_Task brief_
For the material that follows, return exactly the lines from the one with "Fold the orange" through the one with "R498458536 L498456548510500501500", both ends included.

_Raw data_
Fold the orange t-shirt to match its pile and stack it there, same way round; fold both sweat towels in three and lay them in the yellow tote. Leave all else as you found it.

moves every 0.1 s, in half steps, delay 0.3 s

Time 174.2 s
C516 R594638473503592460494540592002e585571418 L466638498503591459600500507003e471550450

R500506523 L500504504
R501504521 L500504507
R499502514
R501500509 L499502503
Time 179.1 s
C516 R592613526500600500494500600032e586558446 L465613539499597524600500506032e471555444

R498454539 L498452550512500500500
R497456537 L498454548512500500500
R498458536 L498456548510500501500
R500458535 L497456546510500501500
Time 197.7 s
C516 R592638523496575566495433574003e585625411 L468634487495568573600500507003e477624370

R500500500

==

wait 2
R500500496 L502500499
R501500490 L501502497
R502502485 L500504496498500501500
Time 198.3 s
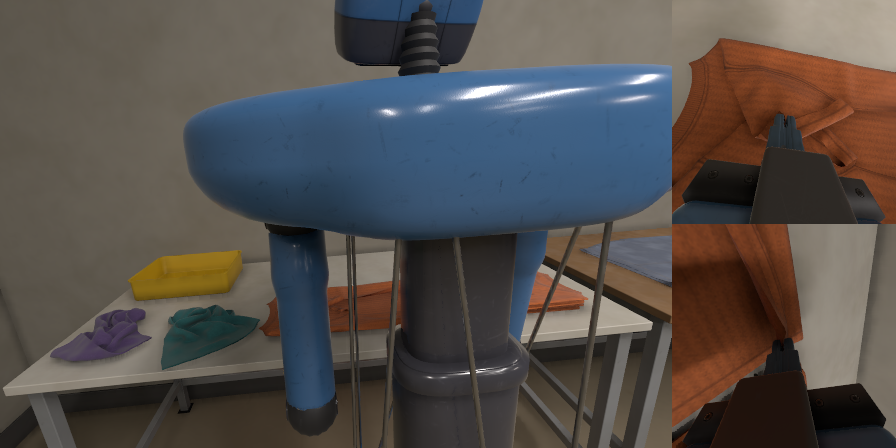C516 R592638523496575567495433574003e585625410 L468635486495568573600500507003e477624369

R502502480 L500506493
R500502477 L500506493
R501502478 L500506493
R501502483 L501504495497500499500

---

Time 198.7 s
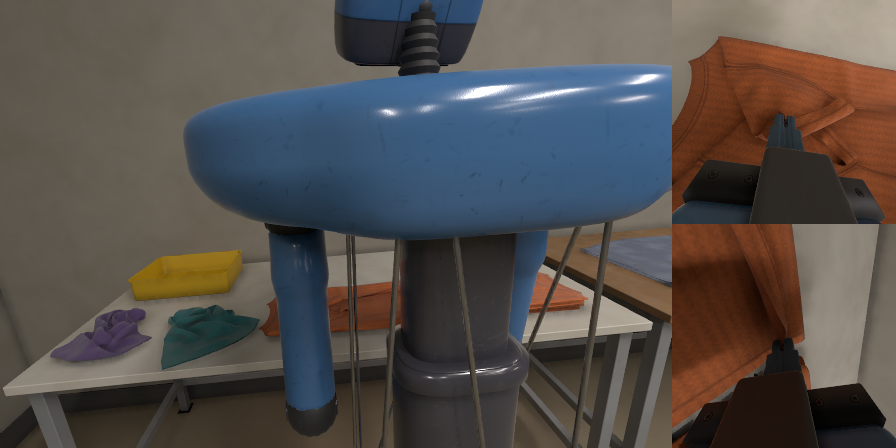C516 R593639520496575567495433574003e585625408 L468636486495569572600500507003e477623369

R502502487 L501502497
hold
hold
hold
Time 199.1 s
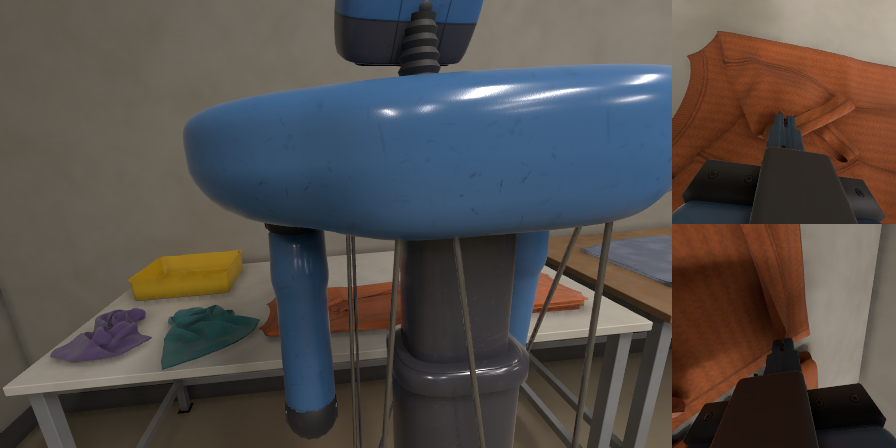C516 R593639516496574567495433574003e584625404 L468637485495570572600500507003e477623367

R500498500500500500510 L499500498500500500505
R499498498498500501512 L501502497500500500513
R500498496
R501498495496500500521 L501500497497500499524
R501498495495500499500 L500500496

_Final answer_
Fold the orange t-shirt to match its pile and stack it there, same way round; fold both sweat towels in three and lay them in the yellow tote. Leave all else as you found it.

moves every 0.1 s, in half steps, delay 0.3 s

Time 174.2 s
C516 R594638473503592460494540592002e585571418 L466638498503591459600500507003e471550450

R500506523 L500504504
R501504521 L500504507
R499502514
R501500509 L499502503
Time 179.1 s
C516 R592613526500600500494500600032e586558446 L465613539499597524600500506032e471555444

R498454539 L498452550512500500500
R497456537 L498454548512500500500
R498458536 L498456548510500501500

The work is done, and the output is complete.